The IIDP has been operating at full capacity for nearly a decade, with the demand for islets soaring above what they can supply. To provide islets for the roughly 100 active users under its wing, the IIDP employs a complex algorithm that takes many factors into account when calculating which researchers are eligible for the latest stock of islets. These include the project type and the time researchers have been waiting. And although the IIDP's system ensures equal opportunity for everyone, the evenhandedness makes it more difficult for investigators to procure timely shipments.

“We used to receive offers from the IIDP about islets roughly three times a week back in 2008,” Mauvais-Jarvis says, “but that's now been reduced to maybe every two weeks.”

Kulkarni and Stewart intend to submit a whitepaper to the NIH this month that highlights the difficult process of acquiring islets for research, as well as proposed solutions.

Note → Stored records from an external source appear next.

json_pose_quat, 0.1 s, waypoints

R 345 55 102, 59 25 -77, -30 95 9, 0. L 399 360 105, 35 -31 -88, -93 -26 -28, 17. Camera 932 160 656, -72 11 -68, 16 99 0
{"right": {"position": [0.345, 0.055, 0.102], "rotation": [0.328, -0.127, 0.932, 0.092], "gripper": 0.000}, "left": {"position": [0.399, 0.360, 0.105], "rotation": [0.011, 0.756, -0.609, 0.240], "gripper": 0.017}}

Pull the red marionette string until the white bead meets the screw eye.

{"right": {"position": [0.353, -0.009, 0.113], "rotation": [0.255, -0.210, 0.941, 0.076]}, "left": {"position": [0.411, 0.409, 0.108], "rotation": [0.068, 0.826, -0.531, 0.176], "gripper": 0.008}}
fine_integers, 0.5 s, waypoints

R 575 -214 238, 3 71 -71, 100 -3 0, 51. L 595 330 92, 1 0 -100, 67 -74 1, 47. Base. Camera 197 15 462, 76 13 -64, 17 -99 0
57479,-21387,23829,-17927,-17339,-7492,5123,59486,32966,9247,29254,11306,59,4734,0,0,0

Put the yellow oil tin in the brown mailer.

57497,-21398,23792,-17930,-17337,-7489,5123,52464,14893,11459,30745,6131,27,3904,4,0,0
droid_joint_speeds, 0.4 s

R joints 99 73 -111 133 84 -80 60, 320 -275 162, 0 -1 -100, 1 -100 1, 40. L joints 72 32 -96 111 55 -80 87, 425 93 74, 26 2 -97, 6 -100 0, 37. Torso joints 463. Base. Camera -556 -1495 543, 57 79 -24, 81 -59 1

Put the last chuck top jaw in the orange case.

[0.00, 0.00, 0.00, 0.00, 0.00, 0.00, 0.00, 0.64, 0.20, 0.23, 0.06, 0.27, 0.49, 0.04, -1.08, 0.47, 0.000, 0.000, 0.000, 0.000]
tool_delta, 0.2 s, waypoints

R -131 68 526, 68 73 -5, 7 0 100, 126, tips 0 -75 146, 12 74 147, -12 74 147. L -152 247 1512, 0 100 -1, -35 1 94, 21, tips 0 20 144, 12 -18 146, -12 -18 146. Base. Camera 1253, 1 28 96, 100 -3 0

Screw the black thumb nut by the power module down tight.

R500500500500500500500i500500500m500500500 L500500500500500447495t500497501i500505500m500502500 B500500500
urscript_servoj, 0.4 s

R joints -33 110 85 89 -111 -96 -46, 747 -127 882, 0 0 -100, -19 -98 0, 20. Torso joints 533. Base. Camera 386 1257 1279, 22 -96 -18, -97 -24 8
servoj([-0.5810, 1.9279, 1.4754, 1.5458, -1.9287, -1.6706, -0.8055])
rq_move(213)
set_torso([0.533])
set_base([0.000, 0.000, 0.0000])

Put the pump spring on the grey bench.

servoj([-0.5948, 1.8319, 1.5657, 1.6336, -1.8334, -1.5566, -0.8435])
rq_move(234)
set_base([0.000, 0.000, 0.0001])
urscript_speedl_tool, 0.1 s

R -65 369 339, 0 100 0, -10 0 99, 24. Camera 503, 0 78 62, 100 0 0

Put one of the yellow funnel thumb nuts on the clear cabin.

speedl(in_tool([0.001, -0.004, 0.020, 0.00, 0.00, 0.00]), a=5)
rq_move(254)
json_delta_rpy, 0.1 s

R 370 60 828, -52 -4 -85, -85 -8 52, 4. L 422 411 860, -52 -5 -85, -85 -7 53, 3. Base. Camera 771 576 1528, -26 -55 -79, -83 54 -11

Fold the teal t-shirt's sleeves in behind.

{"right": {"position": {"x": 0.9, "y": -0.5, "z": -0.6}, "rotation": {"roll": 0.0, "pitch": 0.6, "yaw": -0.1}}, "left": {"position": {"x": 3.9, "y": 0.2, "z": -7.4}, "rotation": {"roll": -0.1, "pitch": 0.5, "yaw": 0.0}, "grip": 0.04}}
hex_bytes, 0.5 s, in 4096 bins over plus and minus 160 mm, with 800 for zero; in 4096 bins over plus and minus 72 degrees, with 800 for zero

They plan to recommend that the current IIDP budget, roughly $2 million, be doubled to get more human islets distributed to the growing number of islet researchers. In addition, they plan to call for funding to develop better quality control standards throughout the process, from organ removal to islet preparation.

The logistical problems surrounding islet research aren't news to the NIH, however. The continued funding for IIDP is in recognition of these problems. Still, Michael Appel, the scientific officer responsible for overseeing the IIDP, sees room for improvement. “We at the NIH have to figure out a way to increase the budget for IIDP and continue to offer this service to researchers,” Appel says. “We have to continue fostering this kind of research.”